“Environmental crimes are a threat to coming generations. It’s a motivation to do better”

Henrik Forssblad grew up in the town of Hudiksvall in the north of Sweden. The town is in a region of forests and lakes, and Forssblad believes that the surroundings he grew up in inspired him to pursue a career fighting environmental crime as a police officer. Over the course of a police career spanning four decades, he has over 20 years’ experience specialised in fighting environmental crime. Forssblad has been working at EUPOL COPPS as the Environmental Crime Adviser since March 2020.

“Whether you are in Palestine or Sweden, or indeed anywhere else, environmental crimes have a big impact on people’s lives,” the Swedish expert says. “In many cases, environmental crimes are a threat to coming generations. That’s a motivation for us to do better”.

Specialised police officers and units dedicated to fighting environmental crime are a relatively new development in most jurisdictions. It is an area that is also rather new for the Palestinian Civil Police (PCP), which is trying to boost its capacity in this field, including with the help of international partners such as EUPOL COPPS.

In Forssblad’s view, the fact that specialised action in fighting environmental crime is a new area presents something of an advantage. “As it’s new for police authorities, it’s easier to make changes for the better,” he says. “Often you can come forward with simple solutions, such as building frameworks for cooperation with other government agencies, that have a big impact. Palestine could become a role model, because there is an eagerness to address this problem”.

The Swedish expert is passionate about his work. “You can see the health effects of environmental crime on people – the short- and long-term effects of pollution,” he says. “Cancer, breathing problems, a lack of drinking water for example. If you destroy a water source, often you don’t realise until it happens how important it is to have available drinking water”.
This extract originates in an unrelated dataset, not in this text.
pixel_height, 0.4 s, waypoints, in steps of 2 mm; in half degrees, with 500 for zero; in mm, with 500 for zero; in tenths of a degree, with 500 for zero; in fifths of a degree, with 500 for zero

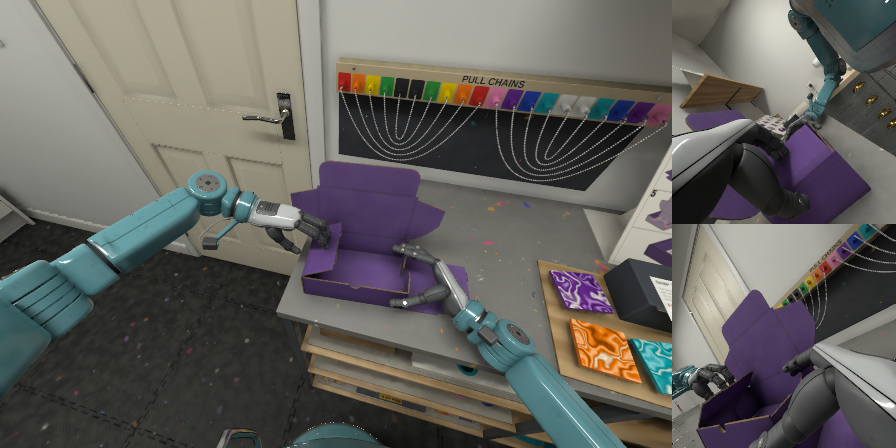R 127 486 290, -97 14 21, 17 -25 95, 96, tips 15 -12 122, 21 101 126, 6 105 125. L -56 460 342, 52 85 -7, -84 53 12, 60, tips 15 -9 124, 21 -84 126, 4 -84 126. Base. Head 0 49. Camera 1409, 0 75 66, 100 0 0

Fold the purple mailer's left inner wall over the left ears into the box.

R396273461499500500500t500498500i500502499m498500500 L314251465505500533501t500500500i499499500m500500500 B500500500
Over the course his many years as a police officer, he has seen the effects of environmental crimes not only in his native Sweden, but also in international deployments. He worked in Croatia before the country joined the EU, as part of efforts to support local police forces meet their target of reaching EU standards in the fight against environmental crime. Croatia now has one of the most ambitious frameworks for fighting environmental crime, though Forssblad modestly notes that his role was just training local law enforcement officers. He also worked in Bosnia and Herzegovina and Serbia.

“Environmental crime is similar everywhere,” Forssblad says. “Fighting drug crime can depend on local laws and cultural context, but the models used to fight environmental crime don’t differ much from country to country.”

“In Palestine, like in other countries, you have problems with illegal dumping of waste, sometimes hazardous waste in different areas. This creates threats to water sources and health hazards to nearby citizens. You also have wastewater leakage into public and private facilities, discharged randomly and against Palestinian law. There is the issue of abandoned cars, tyres and damaged vehicle parts that are dumped in a way that leads to leakage and threats to human health. You also have quarries which pollute their surroundings. Another problem is the burning of hazardous waste – this can lead to serious health complications”.

He is clear that it is important to create a deterrence for companies that otherwise might have incentives to break the law, “It’s an important ambition to step up the conviction rate, because that is a preventive measure. Companies that don’t follow the rules save money. That creates unfair competition between companies. If there’s no risk of being caught, few companies will follow the rules, because it affects their profits”.

Forssblad also emphasises that raising public awareness is key, and praises the PCP’s ambition to inform Palestinians about the importance of the environment and the effects of environmental crimes. “Everyone who has been to Palestine can see that there seems to be a lack of awareness about environmental crimes. Small crimes, each one not so serious in itself, can together become a big problem. I like the fact that the PCP has a role to enlighten the public about the consequences of not following the rules”.

“It’s also easy to criticise the public, for example for abandoning their cars, which can cause a problem for the water supply” the Swedish expert adds. “But there might not be alternatives – it might be difficult to do the right thing. Environmental crimes are often a result of the fact that it is difficult or expensive to the right thing. You need to make it easy to do the right thing”.

In his experience, one of the big steps that Sweden made in fighting environmental crime having environmental crime as a specialist field in the police and prosecution service. “You have to specialise,” Forssblad says. “If you divide your time between different sorts of cases you will not get the necessary experience or enough knowledge.”

The Covid-19 pandemic has had a significant impact on EUPOL COPPS’ ability to deliver training and advice to its partners, and the field of environmental crime is no different. Forssblad is optimistic about the future however, “The PCP has made a good start. You are seeing police officers become more specialised, and it’s easier to educate a smaller, specific group. It’s a big step forward”.